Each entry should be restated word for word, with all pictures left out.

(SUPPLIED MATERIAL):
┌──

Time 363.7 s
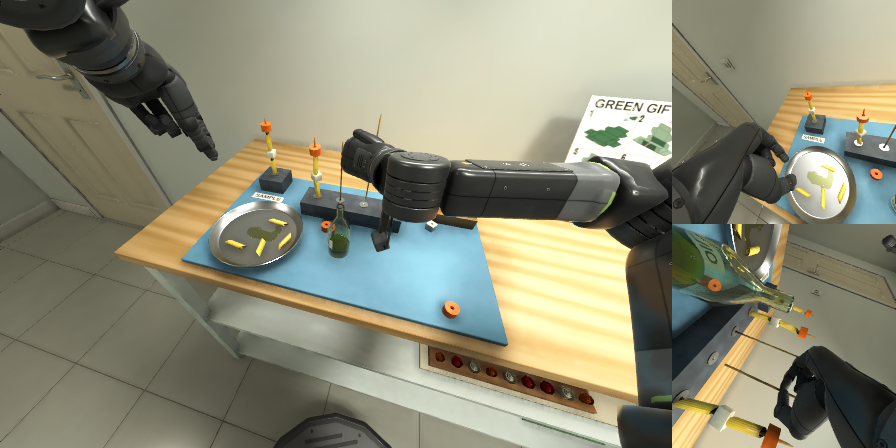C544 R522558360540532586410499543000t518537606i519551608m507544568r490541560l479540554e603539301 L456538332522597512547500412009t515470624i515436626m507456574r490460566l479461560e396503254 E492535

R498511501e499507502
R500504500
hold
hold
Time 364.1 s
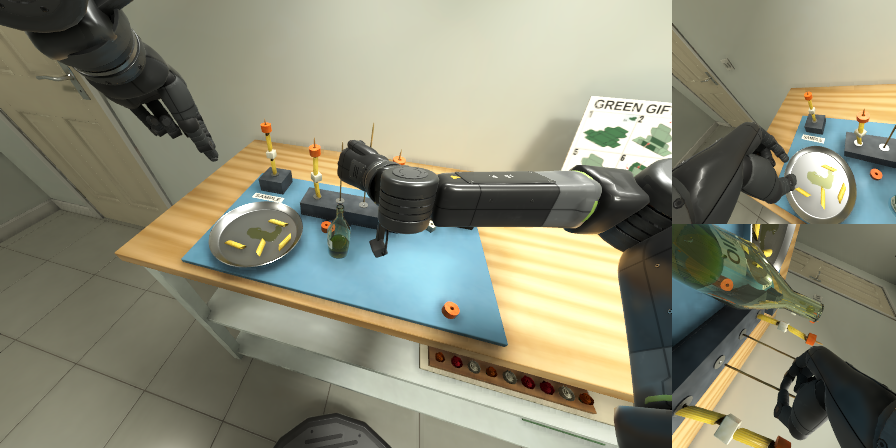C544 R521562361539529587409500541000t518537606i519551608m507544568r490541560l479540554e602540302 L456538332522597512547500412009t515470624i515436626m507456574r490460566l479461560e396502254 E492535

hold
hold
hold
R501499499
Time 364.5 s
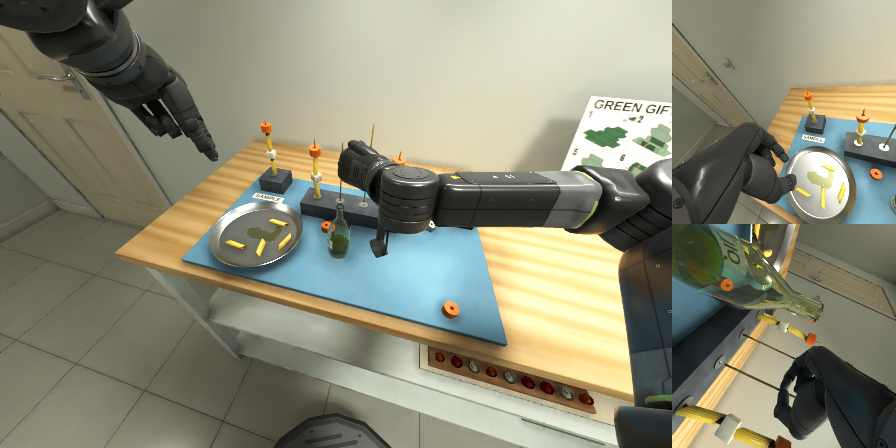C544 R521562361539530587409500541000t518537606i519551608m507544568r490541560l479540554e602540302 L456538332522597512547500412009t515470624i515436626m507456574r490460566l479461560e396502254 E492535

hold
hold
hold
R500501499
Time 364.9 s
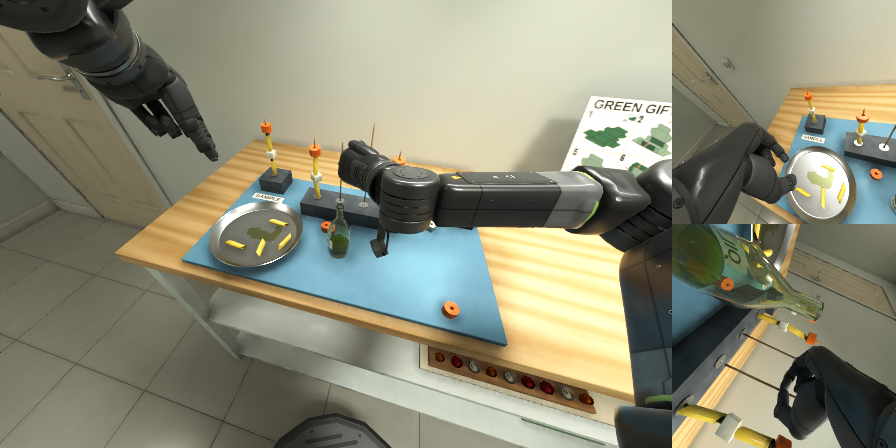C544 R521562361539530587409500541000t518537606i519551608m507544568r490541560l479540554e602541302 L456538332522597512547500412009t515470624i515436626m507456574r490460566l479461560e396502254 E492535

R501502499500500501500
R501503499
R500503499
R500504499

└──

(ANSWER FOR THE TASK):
Time 363.7 s
C544 R522558360540532586410499543000t518537606i519551608m507544568r490541560l479540554e603539301 L456538332522597512547500412009t515470624i515436626m507456574r490460566l479461560e396503254 E492535

R498511501e499507502
R500504500
hold
hold
Time 364.1 s
C544 R521562361539529587409500541000t518537606i519551608m507544568r490541560l479540554e602540302 L456538332522597512547500412009t515470624i515436626m507456574r490460566l479461560e396502254 E492535

hold
hold
hold
R501499499
Time 364.5 s
C544 R521562361539530587409500541000t518537606i519551608m507544568r490541560l479540554e602540302 L456538332522597512547500412009t515470624i515436626m507456574r490460566l479461560e396502254 E492535

hold
hold
hold
R500501499
Time 364.9 s
C544 R521562361539530587409500541000t518537606i519551608m507544568r490541560l479540554e602541302 L456538332522597512547500412009t515470624i515436626m507456574r490460566l479461560e396502254 E492535

R501502499500500501500
R501503499
R500503499
R500504499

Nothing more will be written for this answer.